A: No, e.g. irreducible $\rm\ f(x)\, =\, x(x+1)+4\ $ is even but $\rm\:f(x) \ne \pm 2.$
However, such fixed divisors of all values of $\rm\,f\,$ are essentially the only known obstruction to prime values. As motivation, let's start with a converse result. In $1918$ Stackel published the following simple observation:
Theorem  If $\rm\, f(x)\,$ is a composite integer coefficient polynomial then  $\rm\, f(n)\, $ is  composite for all $\rm\,|n| > B,\, $ for some bound $\rm\,B.\,$ In fact $\rm\, f(n)\, $ has at most $\rm\, 2d\, $ prime values, where  $\rm\, d = {\rm deg}(f)$.
The simple proof can be found online in Mott & Rose [3], p. 8.
I highly recommend this delightful and stimulating $27$ page paper
which discusses prime-producing polynomials and related topics.
Contrapositively, $\rm\, f(x)\, $ is prime (irreducible) if it assumes a prime value
for large enough $\rm\, |x|\, $. 
As an example, Polya-Szego popularized A. Cohn's irreduciblity test, which
states that $\rm\, f(x) \in \mathbb Z[x]\,$ is prime if  $\rm\, f(b)\, $
yields a prime in radix $\rm\,b\,$ representation (so necessarily $\rm\,0 \le f_i < b).$
For example $\rm\,f(x) = x^4 + 6\, x^2 + 1 \pmod p\,$ factors for all primes $\rm\,p,\,$
yet  $\rm\,f(x)\,$ is prime since  $\rm\,f(8) = 10601\rm$ octal $= 4481$ is prime.
Cohn's test fails if, in radix $\rm\,b,\,$ negative digits are allowed, e.g.
$\rm\,f(x)\, =\, x^3 - 9 x^2 + x-9\, =\, (x-9)\,(x^2 + 1)\,$ but $\rm\,f(10) = 101\,$ is prime.
Conversely Bouniakowski conjectured $(1857)$
that prime $\rm\, f(x)\, $ assume infinitely many prime values (excluding
cases where all the values of $\rm\,f\,$ have fixed common divisors, e.g. $\rm\, 2\: |\: x(x+1)+2\, ).$ However, except for linear polynomials (Dirichlet's theorem), this conjecture has never been proved  for any  polynomial of degree $> 1.$
Note that a result yielding the existence of one prime value extends to existence of infinitely many prime values, for any class of polynomials closed under shifts, viz. if $\rm\:f(n_1)\:$ is prime, then $\rm\:g(x) = f(x+ n_1\!+1)\:$ is prime for some $\rm\:x = n_2\in\Bbb N,\:$ etc.
For further detailed discussion of Bouniakowski's conjecture and related results, including heuristic and probabilistic arguments, see Chapter 6 of Ribenboim's The New Book of Prime Number Records. 
[1] Bill Dubuque, sci.math 2002-11-12, On prime producing polynomials.
[2] Murty, Ram.
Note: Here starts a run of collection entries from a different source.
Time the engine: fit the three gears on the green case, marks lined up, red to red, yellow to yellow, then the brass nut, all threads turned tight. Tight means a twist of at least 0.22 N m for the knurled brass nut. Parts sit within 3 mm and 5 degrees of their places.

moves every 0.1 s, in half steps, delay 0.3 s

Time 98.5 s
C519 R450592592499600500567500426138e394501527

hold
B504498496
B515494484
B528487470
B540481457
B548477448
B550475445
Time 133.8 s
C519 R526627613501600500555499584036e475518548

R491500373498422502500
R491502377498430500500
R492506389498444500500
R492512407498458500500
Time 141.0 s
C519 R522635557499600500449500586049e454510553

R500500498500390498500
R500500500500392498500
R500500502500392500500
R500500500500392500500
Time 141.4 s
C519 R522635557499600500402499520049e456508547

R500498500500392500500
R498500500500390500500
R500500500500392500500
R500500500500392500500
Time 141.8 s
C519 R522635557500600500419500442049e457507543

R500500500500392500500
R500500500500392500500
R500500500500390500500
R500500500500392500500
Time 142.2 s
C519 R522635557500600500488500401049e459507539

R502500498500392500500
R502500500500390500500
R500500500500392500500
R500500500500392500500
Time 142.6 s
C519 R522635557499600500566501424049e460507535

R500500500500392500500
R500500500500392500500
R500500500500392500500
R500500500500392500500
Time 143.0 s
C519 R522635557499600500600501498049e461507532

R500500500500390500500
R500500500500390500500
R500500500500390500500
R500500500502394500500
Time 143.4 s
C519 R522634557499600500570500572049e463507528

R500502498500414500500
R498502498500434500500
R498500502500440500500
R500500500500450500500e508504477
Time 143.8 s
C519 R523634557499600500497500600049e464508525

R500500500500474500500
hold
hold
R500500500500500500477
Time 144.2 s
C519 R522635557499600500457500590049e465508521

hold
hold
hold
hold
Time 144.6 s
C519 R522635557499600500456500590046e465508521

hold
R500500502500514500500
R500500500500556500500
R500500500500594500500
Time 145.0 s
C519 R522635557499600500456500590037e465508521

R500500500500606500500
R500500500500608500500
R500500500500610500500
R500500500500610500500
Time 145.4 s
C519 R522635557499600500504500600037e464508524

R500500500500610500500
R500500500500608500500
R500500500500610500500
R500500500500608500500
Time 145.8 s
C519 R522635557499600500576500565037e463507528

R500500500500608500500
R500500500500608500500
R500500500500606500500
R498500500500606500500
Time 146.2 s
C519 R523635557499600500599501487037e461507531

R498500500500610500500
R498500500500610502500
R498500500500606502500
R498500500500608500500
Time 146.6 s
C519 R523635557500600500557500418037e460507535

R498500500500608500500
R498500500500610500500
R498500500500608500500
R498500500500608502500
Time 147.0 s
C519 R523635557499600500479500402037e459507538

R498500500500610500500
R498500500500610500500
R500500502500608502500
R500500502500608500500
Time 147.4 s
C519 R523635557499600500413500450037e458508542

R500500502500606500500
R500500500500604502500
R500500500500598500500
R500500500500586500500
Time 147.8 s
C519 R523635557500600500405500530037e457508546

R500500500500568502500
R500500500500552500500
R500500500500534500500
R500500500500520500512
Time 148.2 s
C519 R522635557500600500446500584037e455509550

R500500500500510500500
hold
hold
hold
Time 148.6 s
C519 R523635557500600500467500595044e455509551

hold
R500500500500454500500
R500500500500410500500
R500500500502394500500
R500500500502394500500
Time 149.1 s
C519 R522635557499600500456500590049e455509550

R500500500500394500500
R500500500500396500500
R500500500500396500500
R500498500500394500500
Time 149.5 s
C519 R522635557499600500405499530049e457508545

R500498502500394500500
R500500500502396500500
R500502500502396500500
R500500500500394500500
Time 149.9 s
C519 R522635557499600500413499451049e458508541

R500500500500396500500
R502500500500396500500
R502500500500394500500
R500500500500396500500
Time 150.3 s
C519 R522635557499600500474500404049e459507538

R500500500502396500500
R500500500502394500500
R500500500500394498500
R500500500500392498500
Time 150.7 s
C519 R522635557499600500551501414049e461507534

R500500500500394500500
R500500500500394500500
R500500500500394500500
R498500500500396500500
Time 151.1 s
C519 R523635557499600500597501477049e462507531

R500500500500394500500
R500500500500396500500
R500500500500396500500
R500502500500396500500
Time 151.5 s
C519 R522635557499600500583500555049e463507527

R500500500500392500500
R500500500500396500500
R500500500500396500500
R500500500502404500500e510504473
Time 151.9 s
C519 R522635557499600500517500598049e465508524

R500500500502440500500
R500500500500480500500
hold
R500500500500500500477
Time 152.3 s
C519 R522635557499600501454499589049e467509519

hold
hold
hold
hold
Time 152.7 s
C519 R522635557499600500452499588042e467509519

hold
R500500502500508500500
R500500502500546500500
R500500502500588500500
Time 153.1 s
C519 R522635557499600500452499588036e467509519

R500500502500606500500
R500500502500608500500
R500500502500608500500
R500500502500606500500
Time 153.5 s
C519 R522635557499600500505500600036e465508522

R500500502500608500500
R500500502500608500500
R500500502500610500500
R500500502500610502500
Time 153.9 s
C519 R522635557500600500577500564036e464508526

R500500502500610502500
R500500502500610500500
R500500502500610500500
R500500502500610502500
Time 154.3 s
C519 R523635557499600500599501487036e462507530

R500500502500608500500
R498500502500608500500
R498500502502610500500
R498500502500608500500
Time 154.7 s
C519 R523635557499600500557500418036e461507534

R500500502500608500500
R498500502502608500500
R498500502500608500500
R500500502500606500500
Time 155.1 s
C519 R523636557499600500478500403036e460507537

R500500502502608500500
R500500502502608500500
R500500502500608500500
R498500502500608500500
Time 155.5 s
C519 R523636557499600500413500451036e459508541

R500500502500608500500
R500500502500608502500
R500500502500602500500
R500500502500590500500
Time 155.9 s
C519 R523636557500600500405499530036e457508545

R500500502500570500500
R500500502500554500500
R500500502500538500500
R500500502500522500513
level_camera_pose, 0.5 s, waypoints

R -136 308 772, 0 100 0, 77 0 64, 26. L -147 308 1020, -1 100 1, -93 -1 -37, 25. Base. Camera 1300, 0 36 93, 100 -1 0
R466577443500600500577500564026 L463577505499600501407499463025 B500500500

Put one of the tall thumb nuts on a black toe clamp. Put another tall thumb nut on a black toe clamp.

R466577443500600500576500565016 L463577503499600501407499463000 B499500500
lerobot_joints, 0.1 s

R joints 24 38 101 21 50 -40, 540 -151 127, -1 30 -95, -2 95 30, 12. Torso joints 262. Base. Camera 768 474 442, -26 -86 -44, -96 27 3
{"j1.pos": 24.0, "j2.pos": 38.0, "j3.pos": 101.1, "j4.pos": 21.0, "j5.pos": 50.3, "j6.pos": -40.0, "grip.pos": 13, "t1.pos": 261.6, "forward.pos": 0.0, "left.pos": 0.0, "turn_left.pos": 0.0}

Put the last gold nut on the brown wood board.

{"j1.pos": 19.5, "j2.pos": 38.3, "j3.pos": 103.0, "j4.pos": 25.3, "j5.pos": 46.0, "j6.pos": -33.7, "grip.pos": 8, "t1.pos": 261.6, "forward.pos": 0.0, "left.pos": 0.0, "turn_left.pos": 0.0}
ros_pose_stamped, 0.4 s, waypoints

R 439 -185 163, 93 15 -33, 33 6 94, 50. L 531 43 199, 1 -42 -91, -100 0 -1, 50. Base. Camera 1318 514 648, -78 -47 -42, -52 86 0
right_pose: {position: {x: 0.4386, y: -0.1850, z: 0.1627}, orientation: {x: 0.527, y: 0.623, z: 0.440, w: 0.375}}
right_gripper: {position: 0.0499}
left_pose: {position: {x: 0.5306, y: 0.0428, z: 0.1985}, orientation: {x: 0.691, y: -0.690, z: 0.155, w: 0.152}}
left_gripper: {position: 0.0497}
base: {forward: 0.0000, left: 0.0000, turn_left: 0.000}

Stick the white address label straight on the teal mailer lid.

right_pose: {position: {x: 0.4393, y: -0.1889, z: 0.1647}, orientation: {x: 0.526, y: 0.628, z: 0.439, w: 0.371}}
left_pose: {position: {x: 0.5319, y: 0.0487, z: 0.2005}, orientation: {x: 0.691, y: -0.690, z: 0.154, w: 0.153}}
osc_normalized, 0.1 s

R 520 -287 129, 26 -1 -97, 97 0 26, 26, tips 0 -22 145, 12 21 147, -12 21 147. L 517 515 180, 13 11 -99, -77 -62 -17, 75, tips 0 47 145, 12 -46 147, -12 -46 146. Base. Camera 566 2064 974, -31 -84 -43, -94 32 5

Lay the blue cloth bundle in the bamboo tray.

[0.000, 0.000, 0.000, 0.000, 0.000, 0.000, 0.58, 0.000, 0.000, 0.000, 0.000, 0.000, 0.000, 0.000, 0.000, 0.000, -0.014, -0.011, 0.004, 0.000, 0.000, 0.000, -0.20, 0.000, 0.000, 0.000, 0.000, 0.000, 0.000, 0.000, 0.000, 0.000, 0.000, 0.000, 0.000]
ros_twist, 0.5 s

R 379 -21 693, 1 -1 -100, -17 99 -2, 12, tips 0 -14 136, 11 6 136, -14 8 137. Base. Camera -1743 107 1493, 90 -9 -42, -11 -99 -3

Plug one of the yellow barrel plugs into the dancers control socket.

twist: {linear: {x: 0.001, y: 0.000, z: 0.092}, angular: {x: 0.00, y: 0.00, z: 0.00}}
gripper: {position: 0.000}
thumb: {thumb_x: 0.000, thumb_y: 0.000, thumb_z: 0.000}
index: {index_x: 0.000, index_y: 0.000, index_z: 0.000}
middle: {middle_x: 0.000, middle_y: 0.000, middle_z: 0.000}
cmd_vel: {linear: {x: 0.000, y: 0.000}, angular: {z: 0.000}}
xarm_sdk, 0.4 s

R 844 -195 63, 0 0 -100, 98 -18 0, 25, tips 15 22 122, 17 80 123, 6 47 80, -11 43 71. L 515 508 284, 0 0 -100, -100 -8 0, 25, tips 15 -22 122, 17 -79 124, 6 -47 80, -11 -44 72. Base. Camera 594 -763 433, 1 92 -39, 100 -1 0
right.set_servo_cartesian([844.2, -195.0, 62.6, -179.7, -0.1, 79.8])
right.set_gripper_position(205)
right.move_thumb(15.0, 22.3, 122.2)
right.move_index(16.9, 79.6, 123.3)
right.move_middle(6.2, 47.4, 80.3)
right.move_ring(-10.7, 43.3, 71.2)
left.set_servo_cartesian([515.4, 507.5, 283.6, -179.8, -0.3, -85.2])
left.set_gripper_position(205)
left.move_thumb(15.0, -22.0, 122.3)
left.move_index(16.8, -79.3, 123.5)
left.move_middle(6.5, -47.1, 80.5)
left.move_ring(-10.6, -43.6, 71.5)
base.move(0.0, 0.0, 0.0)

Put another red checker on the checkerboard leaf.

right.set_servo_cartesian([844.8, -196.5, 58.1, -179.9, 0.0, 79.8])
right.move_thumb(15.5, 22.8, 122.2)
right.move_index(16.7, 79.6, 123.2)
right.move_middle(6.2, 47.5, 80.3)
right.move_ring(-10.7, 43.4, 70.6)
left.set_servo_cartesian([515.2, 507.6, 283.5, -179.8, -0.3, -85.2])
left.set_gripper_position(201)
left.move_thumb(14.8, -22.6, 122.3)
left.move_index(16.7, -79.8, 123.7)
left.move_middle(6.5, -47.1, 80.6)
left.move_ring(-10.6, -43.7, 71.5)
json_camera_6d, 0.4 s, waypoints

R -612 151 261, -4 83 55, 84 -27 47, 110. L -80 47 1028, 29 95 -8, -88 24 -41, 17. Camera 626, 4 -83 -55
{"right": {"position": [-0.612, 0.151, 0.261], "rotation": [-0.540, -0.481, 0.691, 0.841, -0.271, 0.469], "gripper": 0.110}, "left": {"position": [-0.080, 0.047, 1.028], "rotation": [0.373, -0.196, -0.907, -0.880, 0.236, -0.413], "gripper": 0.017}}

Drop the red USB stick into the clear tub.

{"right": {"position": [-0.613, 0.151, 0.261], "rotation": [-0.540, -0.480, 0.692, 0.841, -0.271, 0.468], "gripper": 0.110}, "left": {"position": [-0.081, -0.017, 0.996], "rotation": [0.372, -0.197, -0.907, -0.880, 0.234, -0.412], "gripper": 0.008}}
Prime numbers and irreducible polynomials.
Amer. Math. Monthly, Vol. 109 (2002), no. 5, 452-458.  
[3] Mott, Joe L.; Rose, Kermit. Prime producing cubic polynomials.
Ideal theoretic methods in commutative algebra, 281-317.
Lecture Notes in Pure and Appl. Math., 220, Dekker, New York, 2001.